Gitta Sereny interviewed Dieter Allers, a lawyer, who in December1940, was appointed chief
administrative officer of T4. He confided that his superiors had specifically stated that the
programme was expected to be completed by late July 1941.
This infers that the protests had negligible effect, as the programme had effectively met its
targets. They had killed all those who they intended to kill.
Hitler's intentions
Dr Karl Brandt, Reichskommissar for Health and Hitler's personal doctor (condemned to death in
August, 1947), later testified at Nuremberg that in 1935, Hitler told the then Minister of Health,
Gerhard Wagner, that if war came, he would resolve this question, because it would be easier to
do in wartime when the Church would not be able to put up the expected resistance.
The Euthanasia continues

The T4 programme officially closed down.
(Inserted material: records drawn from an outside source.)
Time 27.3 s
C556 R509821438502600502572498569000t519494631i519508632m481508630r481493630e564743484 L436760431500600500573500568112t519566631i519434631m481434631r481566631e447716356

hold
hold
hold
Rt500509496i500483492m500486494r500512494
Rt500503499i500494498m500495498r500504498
But euthanasia continued from November 1941 to
1945, under the code name "14 f 13", which was the title of the forms used to establish
"eligibility". The victims were concentration camp prisoners, politicals, "habitual" criminals and
Jews, who were all classified as incurably insane and gassed.
The centres that remained open for "14 f 13", were Bernburg and Hartheim.
Nuremburg

57 percent of Nazis who faced trials for crimes against people with mental disabilities were
acquitted, compared with just 24 percent of those accused of crimes against Jews. Of those found
guilty, less than two percent received life sentences, compared with 11 percent for killing Jews.

The mentally handicapped were seen as a burden on society and so judges, and especially lay
judges, did not consider their murders to be as great a crime. None of those who were given life
sentences for murdering people with mental disabilities were actually made to serve their time.